Chloe grabbed a head full of hair and pulled my head back. Yeah, she’s resourceful. She cracked me square one time before—she says she didn’t mean to but I’m not so sure. Anyway, that is for another time. So, Chloe had me by the hair, having wiggled her way into a position to do so. I had Doggie so Logan couldn’t get to it. The next thing I knew I was rolling off the bed holding my stomach. It seems my son decided to cannon ball me in the gut, knees first.
One thing is for certain: my kids will be able to take care of themselves when they get older.
My daughter came into my office after bedtime. She gave me a hug and said, “I love you, Daddy.” No better words to warm the heart. I told her I loved her, too and then I said:
“I’m going to pick you up and hold you upside down over my shoulder.”
“Okaaaaaaay,” she said.
“And then I’m going to drop you on your head.”
She nods and says. “Okay. That may be interesting.”
For those of you who didn’t laugh, there is humor in that. Now, start laughing.
On the writing front, I stand at 2 acceptances and 4 rejections so far this year. I’m batting .333, which isn’t too shabby for baseball. I honestly have no problem with that publication rate. That’s one out of every three subs getting accepted. I would like to keep that or better throughout the year.
On my quest to write 1000 words a day every day, I will admit there have been four days this month that I have not met that goal. Twice I did no writing at all. However, I sit at 43565 words for the month.
I’m excited about six or eight stories I have written this year that really have potential. I’ve set them aside for now so I can let my brain forget about them. Then I will edit them in a few weeks and send them out of the orphanage that is my hard drive and out into the world where they will hopefully find homes in publications. If they don’t, they are welcome home but you better believe their chores are going to increase.
Okay, for you horror writers out there check out The Haunt over at the Horror Mall. It’s a cool place to network and there are already over 400 folks signed up . . . and this just opened up last week.
Check out The Haunt here:
Also, you can still pick up a copy of Dark Distortions at Scotopia Press. My story, The Woodshed, which received a couple of recommendations for a Stoker (not enough for a preliminary nomination, though), appears within these pages.
Check it out here:
+The Horror Library+ Anthology Volume III has been out since late last year.
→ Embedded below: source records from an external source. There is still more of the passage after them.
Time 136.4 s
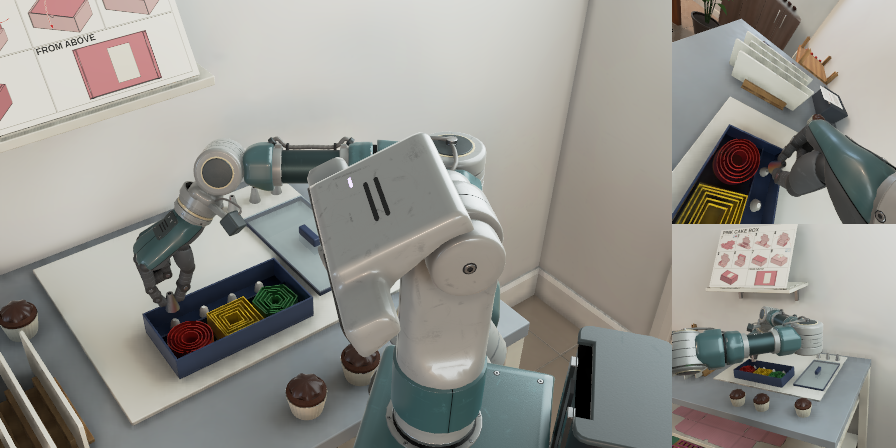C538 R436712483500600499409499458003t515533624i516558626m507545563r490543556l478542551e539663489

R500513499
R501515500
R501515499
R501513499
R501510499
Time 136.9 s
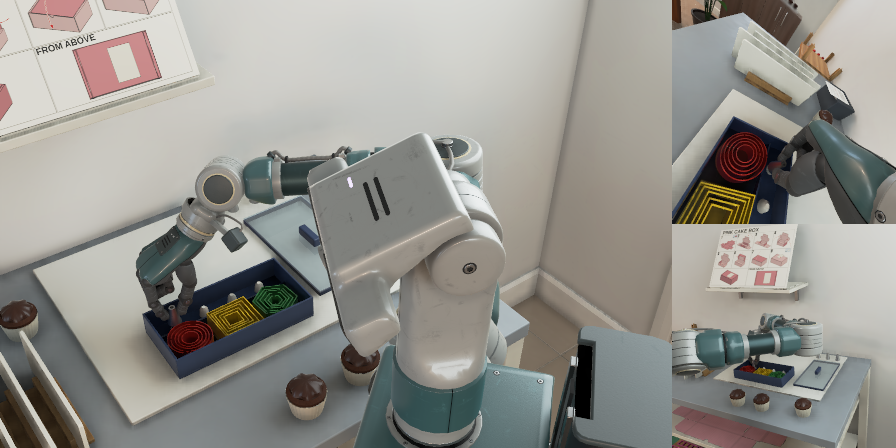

It is filled with 30 stories from some very good writers. Gary Braunbeck, Kurt Dinan, Bentley Little, Cullen Bunn, John Everson, Jeff Strand, Lorne Dixon, A.C. Wise and many others appear in this collection.
My personal favorites include John Peters’, ‘Extra Innings,’ Matthew Lee Bain’s, ‘The Orange Mammoth,’ ‘Toll,’ by Blu Gilliand and, my favorite and probably the most disturbing story, in my opinion, is Charles Colyott’s ‘The Steel Church.’
If you haven’t checked it out, then you need to. Head over to Cutting Block Press by going here:
Cutting Block Press
Speaking of +The Horror Library+, if you are a writer and looking for a place to submit a story, they are accepting submissions for +The Horror Library+ Volume IV now. Just click the link above and check out their submissions guidelines.
One more thing before I go.
Do you know someone who has been abused? Physically? Emotionally? Mentally? If so, talk to them and try to get them to get out of any abusive relationships. Many of them are deadly for the victims and no one should have to suffer at the hands of someone they love. Especially when there is help out there.
If you are a writer, or even just a reader who would like to help the fight against abuse, please check out The Patchwork Project. It is ran by Douglas Burchill, who is a really cool dude.
If you are a writer there is a place that you can submit stories to The Patchwork Project. Though there is no pay, it is worthwhile to help bring awareness to abuse.
No, I’m not on a soapbox and I’m not preaching. But, if The Patchwork Project can help one person, then it is a success. You may know that person.